Negeri Beruang Merah juga mungkin membangun seperangkat sistem non-strategis yang besar, beragam, modern, dan dwifungsi -- seperti dipersenjatai nuklir atau hulu ledak konvensional.
"Modernisasi senjata nuklir non-strategis Rusia meningkatkan jumlah senjata tersebut di gudang senjata, sementara secara signifikan meningkatkan kemampuan pengirimannya."
Termasuk di Bidang Pertahanan
Tak hanya melakukan modernisasi kapabilitas untuk menyerang, Rusia juga dikabarkan turut meningkatkan kemampuannya dalam bidang pertahanan.
Pentagon mengatakan bahwa Rusia sedang memodesnisasi sistem antinuklir dan pencegat rudal balistik sebagai mekanisme pertahanan domestik.
Rusia percaya bahwa kemampuan senjata nuklirnya yang canggih akan memungkinkan mereka untuk mengurangi konflik demi kepentingan nasionalnya.
Namun, makalah dari Pentagon justru berpendapat kemampuan Rusia tersebut justru semkain meningkatkan potensi konflik global hingga ke titik tertingginya.
AS Diimbau untuk Meningkatkan Kapabilitas Nuklirnya
Dokumen Pentagon itu pada akhirnya memperdebatkan mengenai upaya peningkatan kapabilitas pertahanan dan nuklir Amerika Serikat.

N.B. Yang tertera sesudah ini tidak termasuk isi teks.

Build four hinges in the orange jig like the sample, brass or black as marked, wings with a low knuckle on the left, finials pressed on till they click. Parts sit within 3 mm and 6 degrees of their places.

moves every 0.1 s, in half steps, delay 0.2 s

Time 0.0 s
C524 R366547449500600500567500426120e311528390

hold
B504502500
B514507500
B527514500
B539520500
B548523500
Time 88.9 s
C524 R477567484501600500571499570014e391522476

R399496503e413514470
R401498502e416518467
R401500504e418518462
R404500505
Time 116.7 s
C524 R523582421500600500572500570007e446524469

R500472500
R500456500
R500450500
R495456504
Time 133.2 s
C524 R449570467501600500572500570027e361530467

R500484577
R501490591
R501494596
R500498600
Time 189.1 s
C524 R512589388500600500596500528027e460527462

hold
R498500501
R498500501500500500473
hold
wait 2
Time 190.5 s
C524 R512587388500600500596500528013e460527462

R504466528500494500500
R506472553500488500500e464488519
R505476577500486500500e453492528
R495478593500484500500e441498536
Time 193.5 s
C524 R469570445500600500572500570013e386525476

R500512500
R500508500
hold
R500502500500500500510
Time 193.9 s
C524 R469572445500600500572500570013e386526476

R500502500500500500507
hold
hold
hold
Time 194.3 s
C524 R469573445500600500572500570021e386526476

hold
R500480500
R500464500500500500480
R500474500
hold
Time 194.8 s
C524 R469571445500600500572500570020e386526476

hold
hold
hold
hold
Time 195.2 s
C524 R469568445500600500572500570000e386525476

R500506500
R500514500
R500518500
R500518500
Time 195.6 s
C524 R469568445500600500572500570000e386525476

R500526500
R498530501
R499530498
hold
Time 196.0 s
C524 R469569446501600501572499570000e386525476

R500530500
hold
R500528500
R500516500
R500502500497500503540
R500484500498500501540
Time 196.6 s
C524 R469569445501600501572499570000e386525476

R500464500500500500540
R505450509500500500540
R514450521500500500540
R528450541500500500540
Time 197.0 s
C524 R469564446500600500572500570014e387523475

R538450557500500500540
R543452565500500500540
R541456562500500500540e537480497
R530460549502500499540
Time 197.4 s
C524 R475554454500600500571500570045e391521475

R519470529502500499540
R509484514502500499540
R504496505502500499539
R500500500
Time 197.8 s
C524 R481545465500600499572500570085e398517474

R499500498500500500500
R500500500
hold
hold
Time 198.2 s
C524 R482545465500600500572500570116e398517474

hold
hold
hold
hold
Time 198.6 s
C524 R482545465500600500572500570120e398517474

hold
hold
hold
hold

"Prioritas utama Kementerian Pertahanan AS" adalah untuk menjamin tambahan 3 sampai 4 persen dari anggaran negara untuk mempertahankan persenjataan nuklirnya, yang menurutnya penting untuk mencegah serangan dari musuh.
Naskah tersebut juga menyarankan untuk melanjutkan program modernisasi senjata dan nuklir AS yang telah dimulai sejak masa pemerintahan Presiden Barack Obama.
Program itu juga sesuai dengan laporan tahun lalu yang menyebut bahwa Presiden AS Donald Trump menginginkan peningkatan hampir sepuluh kali lipat persenjataan nuklir negara tersebut.